XuezheMax / apollo

Apollo: An Adaptive Parameter-wise Diagonal Quasi-Newton Method for Nonconvex Stochastic Optimization
Apache License 2.0
180 stars 17 forks source link

Any expectation on noisy data? #3

Closed soloice closed 4 years ago

soloice commented 4 years ago

This is the first quasi-Newton like optimizer that really works on training NNs! I really appreciate it!

Recently I tried this optimizer on my dataset, which is quite noisy and difficult (i.e.: one cannot get an accuracy of >0.6 for the binary classification task, regardless of model architectures and optimizers chozen). I did some hyper-parameter tuning (though not too much), e.g.: set init_lr from 1e-3 to 1e-2, and set lr from 0.01 to 1.0, but got no better results than Adam.

Is this expected? I suppose this is because Apollo needs to estimate Hessian somehow, while in my settings it's really difficult to do so. On the other hand, Adam and other SGD variants rely merely on the first-order information and are more robust.

XuezheMax commented 4 years ago

Thanks for your interest.

For your question about noisy data, I am not sure how the data look like. But I don't think that Apollo is less robust than SGD and/or Adam on noisy data. Apollo does approximate Hessian, but only using first-order information.

In addition, warmup is super important for Apollo. Please use at least 100 updates for warmup. For your experiments, I suggest to set lr=1.0, init_lr=0.01 and warmup=100 to see how it compares with Adam.

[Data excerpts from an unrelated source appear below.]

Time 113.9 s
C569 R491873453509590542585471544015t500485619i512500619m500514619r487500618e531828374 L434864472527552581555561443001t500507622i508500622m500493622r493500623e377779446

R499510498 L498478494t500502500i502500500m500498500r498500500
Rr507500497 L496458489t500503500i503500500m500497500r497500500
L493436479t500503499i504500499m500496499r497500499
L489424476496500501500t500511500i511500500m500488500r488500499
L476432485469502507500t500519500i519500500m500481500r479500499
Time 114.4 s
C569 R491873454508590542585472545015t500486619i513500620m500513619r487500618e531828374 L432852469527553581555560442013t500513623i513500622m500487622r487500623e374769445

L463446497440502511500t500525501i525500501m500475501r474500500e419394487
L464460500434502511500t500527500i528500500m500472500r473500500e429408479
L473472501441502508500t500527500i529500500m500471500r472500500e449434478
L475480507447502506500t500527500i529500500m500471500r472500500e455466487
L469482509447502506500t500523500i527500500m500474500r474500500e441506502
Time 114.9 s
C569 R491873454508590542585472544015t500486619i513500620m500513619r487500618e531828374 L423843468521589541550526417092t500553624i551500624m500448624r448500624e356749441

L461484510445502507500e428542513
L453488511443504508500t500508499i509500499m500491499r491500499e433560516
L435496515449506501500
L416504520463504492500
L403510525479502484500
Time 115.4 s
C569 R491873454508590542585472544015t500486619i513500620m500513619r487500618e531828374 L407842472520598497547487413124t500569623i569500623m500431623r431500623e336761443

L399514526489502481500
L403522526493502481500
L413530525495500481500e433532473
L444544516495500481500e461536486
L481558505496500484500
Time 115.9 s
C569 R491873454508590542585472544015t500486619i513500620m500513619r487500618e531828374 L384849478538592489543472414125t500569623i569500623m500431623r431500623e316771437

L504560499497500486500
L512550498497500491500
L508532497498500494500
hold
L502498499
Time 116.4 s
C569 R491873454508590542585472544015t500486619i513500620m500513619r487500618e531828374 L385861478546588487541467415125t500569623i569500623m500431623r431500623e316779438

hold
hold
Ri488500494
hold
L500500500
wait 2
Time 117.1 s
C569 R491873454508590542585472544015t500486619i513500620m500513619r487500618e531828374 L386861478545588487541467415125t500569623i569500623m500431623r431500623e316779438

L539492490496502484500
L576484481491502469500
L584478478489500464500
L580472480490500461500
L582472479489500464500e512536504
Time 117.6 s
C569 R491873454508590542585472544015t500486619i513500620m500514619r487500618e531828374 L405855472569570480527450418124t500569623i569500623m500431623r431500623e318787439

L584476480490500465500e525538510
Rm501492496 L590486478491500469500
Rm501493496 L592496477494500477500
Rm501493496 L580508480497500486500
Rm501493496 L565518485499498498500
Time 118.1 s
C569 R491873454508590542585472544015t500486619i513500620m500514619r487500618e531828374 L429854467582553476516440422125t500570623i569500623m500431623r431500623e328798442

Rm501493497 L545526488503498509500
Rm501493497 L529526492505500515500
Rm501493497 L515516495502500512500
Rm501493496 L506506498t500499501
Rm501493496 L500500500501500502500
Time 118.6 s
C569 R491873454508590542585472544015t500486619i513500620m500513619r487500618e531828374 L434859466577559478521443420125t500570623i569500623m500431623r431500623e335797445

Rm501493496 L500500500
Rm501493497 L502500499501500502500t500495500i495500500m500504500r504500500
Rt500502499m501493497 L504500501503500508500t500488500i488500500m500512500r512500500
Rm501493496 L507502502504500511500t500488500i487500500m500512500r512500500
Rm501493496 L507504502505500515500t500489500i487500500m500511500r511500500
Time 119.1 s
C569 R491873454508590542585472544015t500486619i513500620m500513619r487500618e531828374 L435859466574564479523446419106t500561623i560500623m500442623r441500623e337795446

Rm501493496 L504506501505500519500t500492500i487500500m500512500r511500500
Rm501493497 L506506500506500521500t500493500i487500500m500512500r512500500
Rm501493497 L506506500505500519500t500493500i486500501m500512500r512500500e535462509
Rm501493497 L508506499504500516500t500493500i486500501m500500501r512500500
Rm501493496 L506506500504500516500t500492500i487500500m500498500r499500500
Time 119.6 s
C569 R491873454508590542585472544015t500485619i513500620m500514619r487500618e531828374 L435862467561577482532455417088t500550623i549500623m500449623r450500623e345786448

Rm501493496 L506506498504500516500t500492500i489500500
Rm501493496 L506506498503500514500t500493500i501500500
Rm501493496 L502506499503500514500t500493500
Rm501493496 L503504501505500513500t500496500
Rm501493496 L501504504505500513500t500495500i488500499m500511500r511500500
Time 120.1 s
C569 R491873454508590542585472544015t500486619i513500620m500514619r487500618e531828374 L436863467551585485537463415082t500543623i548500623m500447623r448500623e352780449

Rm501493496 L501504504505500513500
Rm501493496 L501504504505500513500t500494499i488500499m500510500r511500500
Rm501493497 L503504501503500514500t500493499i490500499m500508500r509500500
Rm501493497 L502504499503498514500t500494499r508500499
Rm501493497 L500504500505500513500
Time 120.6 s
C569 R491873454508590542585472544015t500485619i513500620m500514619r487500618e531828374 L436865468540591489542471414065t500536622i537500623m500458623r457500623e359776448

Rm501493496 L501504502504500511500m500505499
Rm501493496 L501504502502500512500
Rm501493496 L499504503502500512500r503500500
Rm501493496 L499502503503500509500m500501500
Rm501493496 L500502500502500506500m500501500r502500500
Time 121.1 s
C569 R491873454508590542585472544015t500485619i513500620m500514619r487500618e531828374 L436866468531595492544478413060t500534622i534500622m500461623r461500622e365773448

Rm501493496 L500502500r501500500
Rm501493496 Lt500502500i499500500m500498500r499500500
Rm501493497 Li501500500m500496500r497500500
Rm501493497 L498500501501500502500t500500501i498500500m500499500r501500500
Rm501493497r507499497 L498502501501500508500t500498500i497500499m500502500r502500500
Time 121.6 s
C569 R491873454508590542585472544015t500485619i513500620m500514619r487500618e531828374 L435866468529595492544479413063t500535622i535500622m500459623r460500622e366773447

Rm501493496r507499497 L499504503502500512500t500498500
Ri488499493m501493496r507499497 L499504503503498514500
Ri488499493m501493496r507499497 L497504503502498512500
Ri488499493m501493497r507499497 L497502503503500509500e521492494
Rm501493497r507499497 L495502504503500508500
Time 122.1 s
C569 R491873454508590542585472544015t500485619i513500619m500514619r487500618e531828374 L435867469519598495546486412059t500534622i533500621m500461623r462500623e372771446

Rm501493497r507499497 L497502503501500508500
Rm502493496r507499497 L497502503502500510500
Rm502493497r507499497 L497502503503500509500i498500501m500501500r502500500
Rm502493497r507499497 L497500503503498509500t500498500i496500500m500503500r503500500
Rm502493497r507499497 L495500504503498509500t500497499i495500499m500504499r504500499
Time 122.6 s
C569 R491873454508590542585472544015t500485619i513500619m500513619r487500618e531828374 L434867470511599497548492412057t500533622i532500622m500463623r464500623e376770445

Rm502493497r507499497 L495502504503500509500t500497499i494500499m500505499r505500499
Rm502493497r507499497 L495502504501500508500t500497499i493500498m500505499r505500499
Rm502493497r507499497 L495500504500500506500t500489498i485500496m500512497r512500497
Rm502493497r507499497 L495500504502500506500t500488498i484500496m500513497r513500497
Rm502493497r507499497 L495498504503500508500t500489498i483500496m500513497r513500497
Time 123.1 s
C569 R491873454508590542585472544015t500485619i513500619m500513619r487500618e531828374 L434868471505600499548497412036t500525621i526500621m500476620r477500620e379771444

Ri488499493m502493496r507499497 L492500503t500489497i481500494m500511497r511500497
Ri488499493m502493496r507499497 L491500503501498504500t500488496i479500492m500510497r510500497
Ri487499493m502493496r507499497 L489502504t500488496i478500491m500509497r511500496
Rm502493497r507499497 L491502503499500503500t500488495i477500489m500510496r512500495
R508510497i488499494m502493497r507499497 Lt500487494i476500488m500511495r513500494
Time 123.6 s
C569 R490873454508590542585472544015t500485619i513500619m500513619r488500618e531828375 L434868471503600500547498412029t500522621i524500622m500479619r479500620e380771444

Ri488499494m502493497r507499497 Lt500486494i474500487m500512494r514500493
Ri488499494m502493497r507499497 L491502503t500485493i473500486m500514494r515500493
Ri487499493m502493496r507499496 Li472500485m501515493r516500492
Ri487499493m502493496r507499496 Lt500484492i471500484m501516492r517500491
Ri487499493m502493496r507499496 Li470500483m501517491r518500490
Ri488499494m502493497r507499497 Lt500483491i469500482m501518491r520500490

Would you please paste more details of your experiments (log of training) so that we can better analyze the results?

XuezheMax commented 4 years ago

As mentioned in the paper, another important hyper-parameter is weight decay. Since the scale of lr is very different between Apollo and Adam, we need to re-tune the weight decay so that lr_adam weight_decay_adam = lr_apollo weight_decay_apollo. For example, if we set lr = 1e-3 and weight_decay=1e-4 for Adam and lr = 1.0 for Apollo, the optimal weight_decay for Apollo should be about 1e-7.

soloice commented 4 years ago

I'm not using weight decay.

The task is stock price prediction (regression instead of classification), and privacy reasons prevent me from posting my training log here. And I guess loss is not a good indicator of training progress because it vibrates just like GAN losses: too noisy to see a downward trend (no matter which optimizer is used). Though I do record losses during training, I seldom check them. Instead, I check correlation between model predictions and ground truth prices periodically to pick the best model.

SGD can't match the performance of Adam on my task, either.

XuezheMax commented 4 years ago

interesting. How large is the gap between Apollo (or SGD) and Adam? And have you tried RAdam?

soloice commented 4 years ago

Just tried out: RAdam performs roughly the same as Adam does.

XuezheMax commented 4 years ago

Thanks for your feedback. If you could provide more information about your task, we can analyze why Apollo underperforms Adam and/or RAdam.